Web Service Method: Extract Metadata from Zip File - Aggregated
Web Service Method: Extract Metadata from Zip File - Aggregated
Description |
---|
[file] Extracts and returns a single aggregated document with meaningful metadata like concepts and terms from documents which are packed inside a given archive file (*.zip) upload. |
URL: /extractor/api/extract/zip/aggregated
Supported Methods |
---|
POST |
multipart/form-data
Parameter | Type | Required | Description |
---|---|---|---|
categorizationWithPpxBoost | boolean | false | Use Extractor boosting, default = false |
categorize | boolean | false | Categorization extraction, default = false |
conceptSchemeFilters | Array of String | false | Concept scheme URI filters |
corpusScoring | Array of String | false | Corpus term scoring.
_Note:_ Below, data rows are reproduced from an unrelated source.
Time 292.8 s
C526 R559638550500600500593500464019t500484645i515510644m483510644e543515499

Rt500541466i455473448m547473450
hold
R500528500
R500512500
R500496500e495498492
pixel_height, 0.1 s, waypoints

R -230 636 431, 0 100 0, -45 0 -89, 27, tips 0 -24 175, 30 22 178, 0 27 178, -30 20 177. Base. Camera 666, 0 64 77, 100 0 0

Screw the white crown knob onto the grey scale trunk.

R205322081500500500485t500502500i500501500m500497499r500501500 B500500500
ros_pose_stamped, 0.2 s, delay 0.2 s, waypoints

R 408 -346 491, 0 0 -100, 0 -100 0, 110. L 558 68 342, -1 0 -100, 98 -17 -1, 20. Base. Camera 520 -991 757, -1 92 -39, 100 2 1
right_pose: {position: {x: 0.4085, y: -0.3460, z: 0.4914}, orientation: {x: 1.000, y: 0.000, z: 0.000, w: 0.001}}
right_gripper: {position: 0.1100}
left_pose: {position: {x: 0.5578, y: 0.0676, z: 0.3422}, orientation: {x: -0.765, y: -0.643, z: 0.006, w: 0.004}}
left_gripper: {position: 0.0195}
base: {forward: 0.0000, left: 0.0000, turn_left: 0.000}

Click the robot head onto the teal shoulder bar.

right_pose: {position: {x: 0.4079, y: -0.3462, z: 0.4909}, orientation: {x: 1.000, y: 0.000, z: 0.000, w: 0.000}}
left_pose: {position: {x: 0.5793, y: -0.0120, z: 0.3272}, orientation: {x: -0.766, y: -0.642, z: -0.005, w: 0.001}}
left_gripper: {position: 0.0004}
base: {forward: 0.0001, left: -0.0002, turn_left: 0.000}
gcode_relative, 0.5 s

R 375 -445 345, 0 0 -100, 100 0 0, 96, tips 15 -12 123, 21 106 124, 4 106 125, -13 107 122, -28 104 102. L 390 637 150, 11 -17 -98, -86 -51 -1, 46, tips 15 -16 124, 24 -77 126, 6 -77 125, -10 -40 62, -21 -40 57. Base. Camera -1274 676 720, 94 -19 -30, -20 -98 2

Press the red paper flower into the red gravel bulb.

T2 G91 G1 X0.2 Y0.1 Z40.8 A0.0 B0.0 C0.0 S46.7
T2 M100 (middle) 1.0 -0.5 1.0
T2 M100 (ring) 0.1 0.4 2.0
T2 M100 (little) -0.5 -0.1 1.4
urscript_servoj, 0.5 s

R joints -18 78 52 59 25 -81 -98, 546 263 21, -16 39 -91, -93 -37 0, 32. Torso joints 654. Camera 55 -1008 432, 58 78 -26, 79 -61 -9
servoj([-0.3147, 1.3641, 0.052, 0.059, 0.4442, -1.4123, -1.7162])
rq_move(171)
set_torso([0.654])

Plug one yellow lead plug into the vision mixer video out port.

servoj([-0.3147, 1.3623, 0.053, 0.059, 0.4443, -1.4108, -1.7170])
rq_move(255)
Enabled if corpusIds (UUID) are provided |
customAttributeFilters | Array of CustomProperty | false | Custom attribute (property uri and string value) filters |
customClassFilters | Array of String | false | Custom class URI filters |
disambiguate | boolean | false | Use thesaurus based disambiguation, default = false |
displayText | boolean | false | Include text extracted from url in response, default = false |
documentClassifierIds | Array of String | false | Enable document classification by giving the document classifier IDs as input |
documentId | String | false | Internal ID of the document |
file | MultipartFile | true | File to be extracted (word, excel, powerpoint, pdf, open documents) - Mimetype of file must be 'multipart/form-data' |
filterNestedConcepts | boolean | false | Remove concepts matches which are contained within other matches, default = false |
findPersonNames | boolean | false | Person name extraction, default = false |
language | String | false | Extraction language (en|de|es|fr|...) |
lemmatization | boolean | false | Use lemmatization, default = true |
locationExtraction | boolean | false | Location extraction, default = false |
metadata | String | false | Metadata of the document (concatenated fields with delimiter: '.') |
numberOfConcepts | Integer | false | Retrieve number of concepts, default = 25 |
numberOfTerms | Integer | false | Retrieve number of terms, default = 25 |
projectId | Array of String | false | Thesaurus projectIds |
properties | Array of String | false | Array of custom class attributes and relations that will be fetched by providing their property URIs as input. Furthermore it supports http://www.w3.org/1999/02/22-rdf-syntax-ns#type. Set to |
regexFilename | String | false | File name for regex patterns |
sentimentAnalysis | boolean | false | Sentiment analysis, default: false |
shadowConceptCorpusId | Array of String | false | Shadow concepts calculation. Enabled if corpusIds (UUID) are provided |
showMatchingDetails | boolean | false | Shows which concept labels where found inside the text, default = false |
showMatchingPosition | boolean | false | Shows the position of the matched text. Only shown if showMatchingDetails = true. default = false |
tfidfScoring | boolean | false | Use TFIDF scoring |
useRelatedConcepts | boolean | false | Retrieve related concepts, default = false |
useTransitiveBroaderConcepts | boolean | false | Retrieve transitive broader concepts, default = false |
useTransitiveBroaderTopConcepts | boolean | false | Retrieve transitive broader top concepts, default = false |
useTypes | boolean | false | Retrieve custom types for concepts, default = false |
Custom property
Attribute | Type | Comment |
---|---|---|
property | String | Property |
value | String | Value |
This method returns execution results in JSON format.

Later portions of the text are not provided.